Y damos fe de que el tío, lo que se dice derramar sangre, la derramó a mansalva. Venció a los nobles en repetidas contiendas, se los cargó prácticamente a todos y, por encima de otras consideraciones, montó en Valencia una representación ceremoniosa de chuparse los dedos: para eliminar a los nobles valencianos, en lugar del siempre vulgar método del cadalso o el espadazo, a Pedro IV se le ocurrió una brillante idea que, además, contaba en la Corona de Aragón con sólidos precedentes legales asentados por Ramiro II el Monje: cogió las campanas que utilizaban los nobles de la Unión como método de convocatoria, las mandó fundir y a continuación dio a beber a los nobles un brebaje al lado del cual incluso el más infame de los whiskies de garrafón palidecería: campana líquida. Que digo yo que aquí Pedro IV se pasó tres pueblos, porque, más allá de que la ingestión de un líquido ardiente de esta guisa fuera letal para el sistema digestivo de los nobles (y damos fe de que, en efecto, lo fue), se me antoja una barbaridad dar de beber metales pesados a la gente, con lo tóxicos que son. ¿Y si las campanas tenían plomo, eh? ¡Que puedes provocarles un cáncer, alma de cántaro, y aún peor, dejarlos estériles!

El segundo problema con el que se encontró Pedro fue la llegada de la Peste Negra en 1348, que golpeó en Aragón con particular dureza (no estamos en condiciones de decir si a causa de la ligereza con que en Aragón se llevaba todo lo relacionado con la higiene o si, además de a lo anterior, era debido a su carácter de reino comercial y cultura de intercambio, lo cual, naturalmente, generaba aún más brotes de peste) y que diezmó duramente la población, convirtiendo el conjunto del reino en un erial.

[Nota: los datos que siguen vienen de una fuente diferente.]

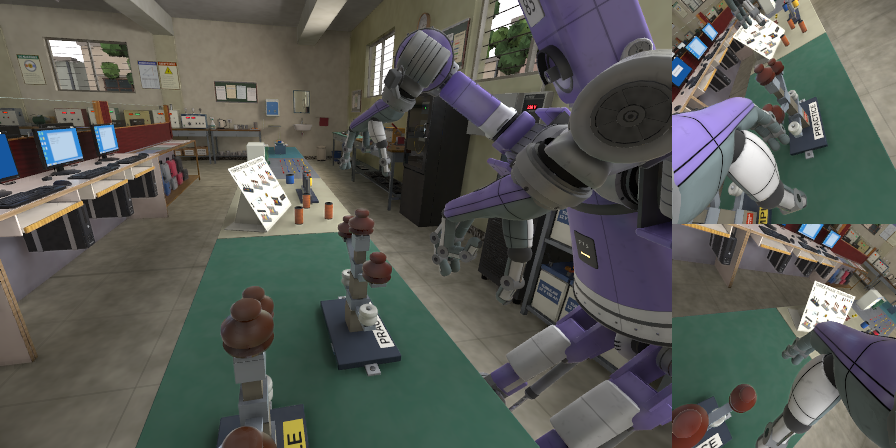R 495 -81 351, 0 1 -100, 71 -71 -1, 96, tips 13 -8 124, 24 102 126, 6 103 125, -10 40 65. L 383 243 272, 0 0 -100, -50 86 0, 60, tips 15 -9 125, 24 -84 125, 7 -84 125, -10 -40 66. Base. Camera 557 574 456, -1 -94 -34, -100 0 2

Para acabarlo de arreglar, poco después Pedro IV entra en conflicto con Génova por la posesión de Cerdeña, isla que nunca aportaría nada digno de verse a la Corona de Aragón (ni, en verdad, a nadie) y que no dejaría de ser fuente de problemas. Pedro se alía con Venecia y comienza a repartir yoyah, en mar y en tierra, a los genoveses y a los propios nativos de la isla, que, vaya Usted a saber por qué, no estaban de acuerdo con la gestión aragonesa (cualquiera diría que su isla es una porquería producto de nuestra gestión; ¡ya era una porquería mucho antes!). El momento cumbre del conflicto es 1354, en el que Pedro recupera L’Alguer de manos de los genoveses, lo devasta absolutamente todo y a continuación lo repuebla con catalanes. Este hecho resulta de excepcional importancia histórica y sus consecuencias siguen observándose hoy día, dado que gracias a esta repoblación generaciones y generaciones de licenciados en Filología Catalana han podido disfrutar del singular placer de hacer su viaje de fin de carrera a L’Alguer, con el objeto de escuchar a unas cuantas abuelas de 90 años parlotear el catalán más puro que se ha escuchado nunca (¡y en Italia, nada menos!), no en vano las señoras (dígase con rendida admiración) “nunca se han movido más de treinta metros a la redonda del pueblo y, claro, así su catalán ha preservado toda su pureza”. Podríamos decir que, en verdad, la bonanza económica de L’Alguer se asienta en el turismo sistemático de los licenciados en Filología Catalana, lo cual explica que siempre queden señoras de 90 años (aunque haya que traerlas de L’Empordà, si es preciso) dispuestas a hablar en catalán puro, purísimo, a los turistas rendidos de admiración (para qué irse a Cuba o a Praga de viaje, no me vaya Usted a comparar); y también explica, dicho sea de paso, que la bonanza de L’Alguer sea casi inexistente.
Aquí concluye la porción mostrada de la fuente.